代表社員 福田 重実

 相続法が改正され、今年から施行されますので、簡単にご紹介したいと思います。

(1)「配偶者居住権」の創設
 配偶者居住権は、配偶者が相続開始時に被相続人が所有する建物に住んでいた場合に、終身または一定期間、その建物を無償で使用することができる権利です。これは、建物についての権利を「負担付きの所有権」と「配偶者居住権」に分け、遺産分割の際などに、配偶者が「配偶者居住権」を取得し、配偶者以外の相続人が「負担付きの所有権」を取得することができるようにしたものです。上記のとおり、配偶者居住権は、自宅に住み続けることができる権利ですが、完全な所有権とは異なり、人に売ったり、自由に貸したりすることができない分、評価額を低く抑えることができます。このため、配偶者はこれまで住んでいた自宅に住み続けながら、預貯金などの他の財産もより多く取得できるようになり、配偶者のその後の生活の安定を図ることができます。
例:相続人が妻と子1人、遺産が自宅(2,000万円)と預貯金3,000万円だった場合
妻と子の相続分=1:1 妻2,500万円、子2,500万円

(画像をクリックすると拡大されます)
※配偶者居住権を取得した場合、その財産的価値相当額を相続したものとして扱われます。

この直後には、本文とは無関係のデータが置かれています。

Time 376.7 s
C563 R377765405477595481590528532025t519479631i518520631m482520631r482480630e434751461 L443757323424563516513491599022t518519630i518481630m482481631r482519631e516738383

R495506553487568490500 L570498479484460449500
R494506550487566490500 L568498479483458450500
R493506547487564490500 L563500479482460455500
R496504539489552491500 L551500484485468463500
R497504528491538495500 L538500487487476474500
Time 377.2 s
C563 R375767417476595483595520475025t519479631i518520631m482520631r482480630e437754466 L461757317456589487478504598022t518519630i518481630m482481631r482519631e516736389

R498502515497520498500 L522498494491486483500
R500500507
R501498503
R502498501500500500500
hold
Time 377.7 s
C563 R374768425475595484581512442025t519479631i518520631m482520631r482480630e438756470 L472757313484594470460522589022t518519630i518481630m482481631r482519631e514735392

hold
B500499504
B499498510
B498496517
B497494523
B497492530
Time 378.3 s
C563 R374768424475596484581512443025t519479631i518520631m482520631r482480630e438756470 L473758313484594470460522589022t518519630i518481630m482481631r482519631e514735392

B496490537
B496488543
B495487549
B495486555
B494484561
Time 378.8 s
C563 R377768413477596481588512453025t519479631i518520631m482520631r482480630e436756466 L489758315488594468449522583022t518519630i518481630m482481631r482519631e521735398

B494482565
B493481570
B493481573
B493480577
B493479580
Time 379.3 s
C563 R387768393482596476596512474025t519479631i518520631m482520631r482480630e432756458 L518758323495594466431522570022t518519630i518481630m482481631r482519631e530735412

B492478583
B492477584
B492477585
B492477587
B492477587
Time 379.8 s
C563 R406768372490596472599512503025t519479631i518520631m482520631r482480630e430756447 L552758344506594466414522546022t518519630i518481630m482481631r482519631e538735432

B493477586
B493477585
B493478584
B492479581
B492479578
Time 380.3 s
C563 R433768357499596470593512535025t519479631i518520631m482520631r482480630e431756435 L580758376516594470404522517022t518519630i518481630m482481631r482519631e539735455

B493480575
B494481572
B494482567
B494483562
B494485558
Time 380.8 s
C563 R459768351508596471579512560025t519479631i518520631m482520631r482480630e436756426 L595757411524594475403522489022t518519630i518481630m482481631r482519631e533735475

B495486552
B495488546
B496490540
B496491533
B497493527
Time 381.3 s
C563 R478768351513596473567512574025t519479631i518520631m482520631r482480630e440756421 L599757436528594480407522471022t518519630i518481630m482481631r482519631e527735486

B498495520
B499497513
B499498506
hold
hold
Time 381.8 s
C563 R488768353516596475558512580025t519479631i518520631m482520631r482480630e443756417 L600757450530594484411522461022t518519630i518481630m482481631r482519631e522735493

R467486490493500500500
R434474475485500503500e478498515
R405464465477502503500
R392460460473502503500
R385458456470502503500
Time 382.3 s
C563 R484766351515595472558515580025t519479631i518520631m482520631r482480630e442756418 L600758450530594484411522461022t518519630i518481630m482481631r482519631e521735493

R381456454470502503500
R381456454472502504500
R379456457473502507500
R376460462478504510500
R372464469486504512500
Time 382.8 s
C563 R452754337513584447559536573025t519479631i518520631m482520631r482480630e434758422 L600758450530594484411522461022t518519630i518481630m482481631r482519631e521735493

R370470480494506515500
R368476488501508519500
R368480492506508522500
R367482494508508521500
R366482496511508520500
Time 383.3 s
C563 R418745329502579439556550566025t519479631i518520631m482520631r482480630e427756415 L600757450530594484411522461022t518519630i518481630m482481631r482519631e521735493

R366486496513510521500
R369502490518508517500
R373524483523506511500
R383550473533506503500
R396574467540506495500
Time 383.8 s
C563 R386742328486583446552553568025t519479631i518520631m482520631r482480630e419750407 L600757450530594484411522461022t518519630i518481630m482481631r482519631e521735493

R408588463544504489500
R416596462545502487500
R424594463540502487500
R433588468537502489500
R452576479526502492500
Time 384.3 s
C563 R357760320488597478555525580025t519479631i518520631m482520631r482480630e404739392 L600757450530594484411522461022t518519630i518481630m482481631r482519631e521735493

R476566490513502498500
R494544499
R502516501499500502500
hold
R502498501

(2)自筆証書遺言に添付する財産目録の作成がパソコンで可能に
これまで自筆証書遺言は、添付する目録も含め、全文を自書して作成する必要がありました。その負担を軽減するため、遺言書に添付する相続財産の目録については、パソコンで作成した目録や通帳のコピーなど、自書によらない書面を添付することによって自筆証書遺言を作成することができるようになります。

(画像をクリックすると拡大されます)


(画像をクリックすると拡大されます)
(3)法務局で自筆証書による遺言書が保管可能に
自筆証書による遺言書は自宅で保管されることが多く、せっかく作成しても紛失したり、捨てられてしまったり、書き換えられたりするおそれがあるなどの問題がありました。そこで、こうした問題によって相続をめぐる紛争が生じることを防止し、自筆証書遺言をより利用しやすくするため、法務局で自筆証書による遺言書を保管する制度が創設されます。
今までは自筆で遺言状を作り家庭裁判所確認を取るか、公正証書での遺言状でしか効力がありませんでしたが、パソコン作成や法務局での保管が可能になり、便利になりましたので、争続にならないようにこれの利用もお考え下さい。

この法律の公布は、平成30年7月13日でその施行は公布から1年超えない範囲内で施行されます。例外として自筆証書遺言は平成31年1月13日から施行されます。その他の日は決定していません。